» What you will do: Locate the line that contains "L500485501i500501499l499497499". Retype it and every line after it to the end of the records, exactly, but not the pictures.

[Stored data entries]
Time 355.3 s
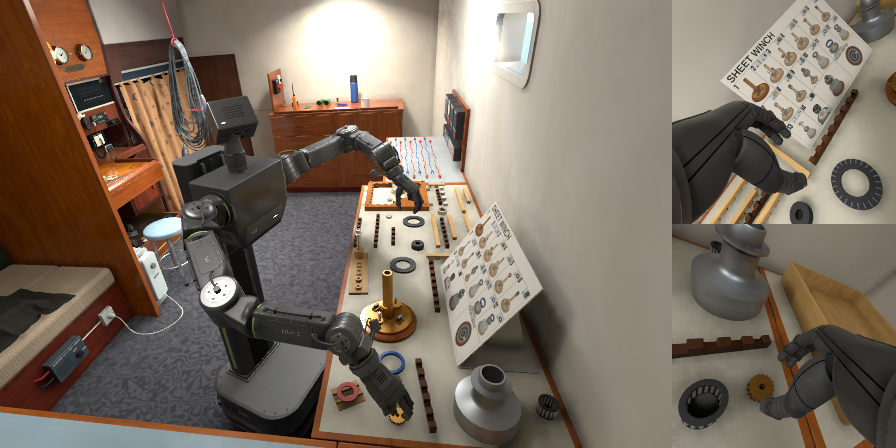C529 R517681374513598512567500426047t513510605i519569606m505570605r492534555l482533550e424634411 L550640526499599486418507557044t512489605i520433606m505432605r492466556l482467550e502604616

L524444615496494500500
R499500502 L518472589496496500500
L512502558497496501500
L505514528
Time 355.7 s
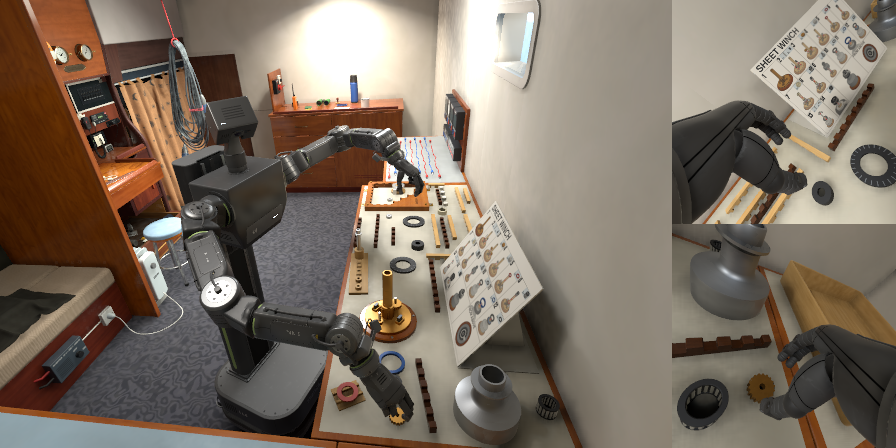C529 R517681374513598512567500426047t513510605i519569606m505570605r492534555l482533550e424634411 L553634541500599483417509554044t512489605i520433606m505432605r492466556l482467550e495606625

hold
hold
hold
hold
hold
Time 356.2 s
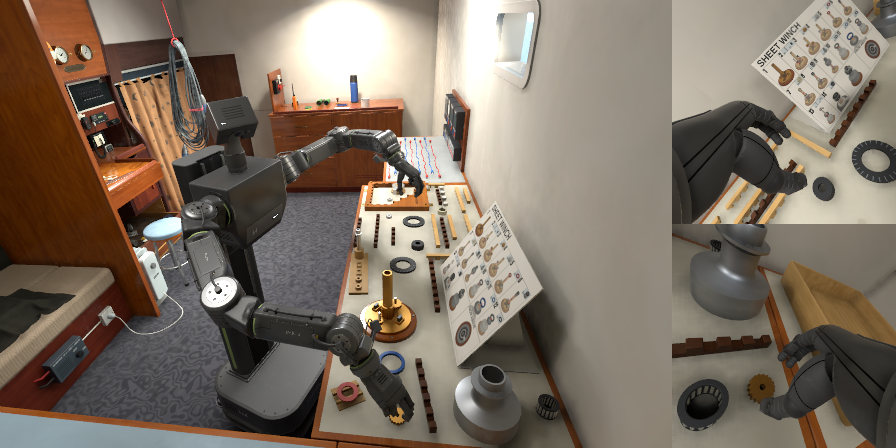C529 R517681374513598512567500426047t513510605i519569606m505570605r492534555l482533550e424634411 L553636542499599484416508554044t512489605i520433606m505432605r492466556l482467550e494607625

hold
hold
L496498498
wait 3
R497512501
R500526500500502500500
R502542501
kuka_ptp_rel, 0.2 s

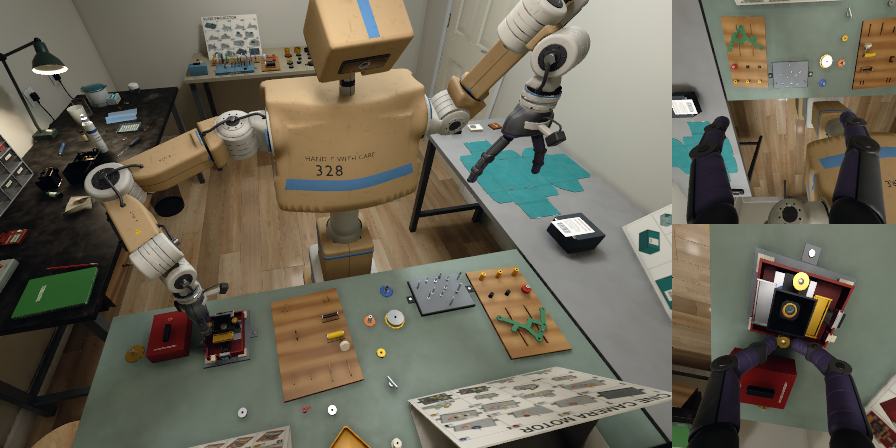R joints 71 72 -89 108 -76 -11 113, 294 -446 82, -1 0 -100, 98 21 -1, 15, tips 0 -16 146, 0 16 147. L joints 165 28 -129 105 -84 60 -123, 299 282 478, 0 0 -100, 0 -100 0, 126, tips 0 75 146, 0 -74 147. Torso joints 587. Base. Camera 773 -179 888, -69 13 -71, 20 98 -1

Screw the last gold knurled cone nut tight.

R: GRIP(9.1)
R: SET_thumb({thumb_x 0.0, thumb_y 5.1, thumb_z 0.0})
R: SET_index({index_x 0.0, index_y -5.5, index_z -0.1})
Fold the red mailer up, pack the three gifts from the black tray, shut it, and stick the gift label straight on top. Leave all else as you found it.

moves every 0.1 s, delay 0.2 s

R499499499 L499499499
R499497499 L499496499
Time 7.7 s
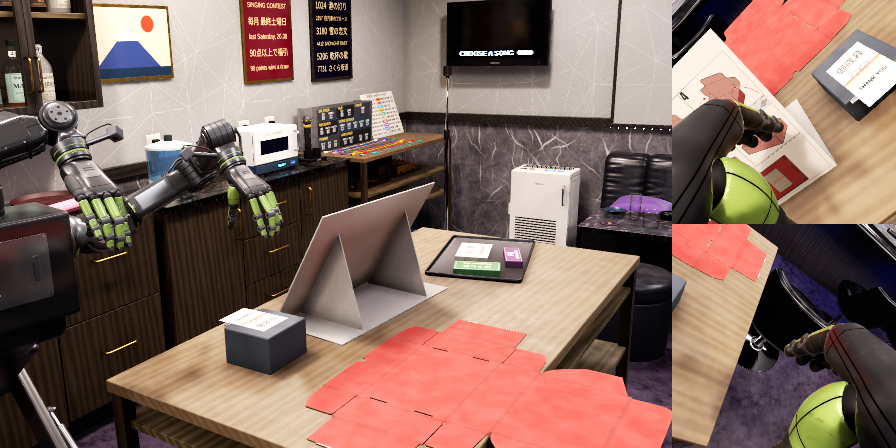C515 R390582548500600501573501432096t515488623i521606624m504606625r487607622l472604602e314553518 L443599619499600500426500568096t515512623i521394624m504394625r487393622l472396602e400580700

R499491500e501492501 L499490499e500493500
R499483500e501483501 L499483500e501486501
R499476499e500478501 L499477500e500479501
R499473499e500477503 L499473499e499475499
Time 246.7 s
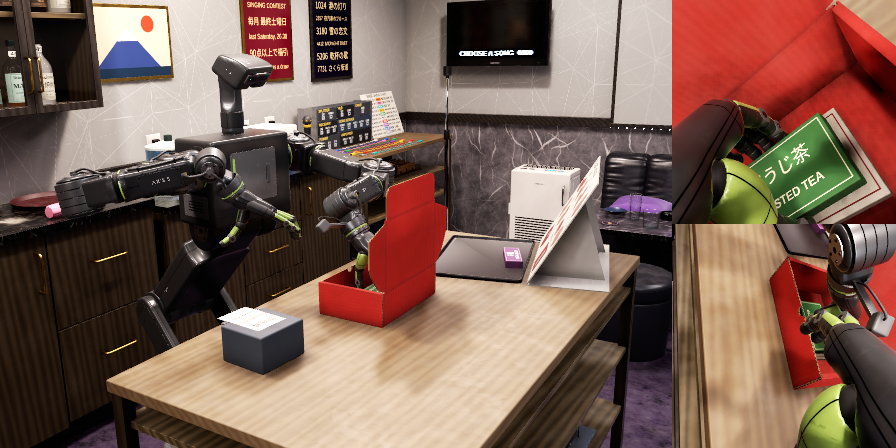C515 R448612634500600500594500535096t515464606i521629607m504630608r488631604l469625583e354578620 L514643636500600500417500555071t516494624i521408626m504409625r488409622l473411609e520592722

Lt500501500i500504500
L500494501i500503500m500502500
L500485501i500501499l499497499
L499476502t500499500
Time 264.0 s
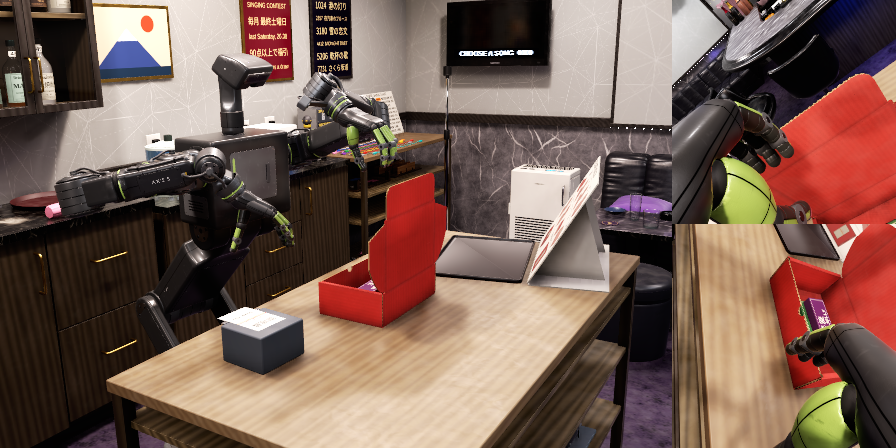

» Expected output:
L500485501i500501499l499497499
L499476502t500499500
Time 264.0 s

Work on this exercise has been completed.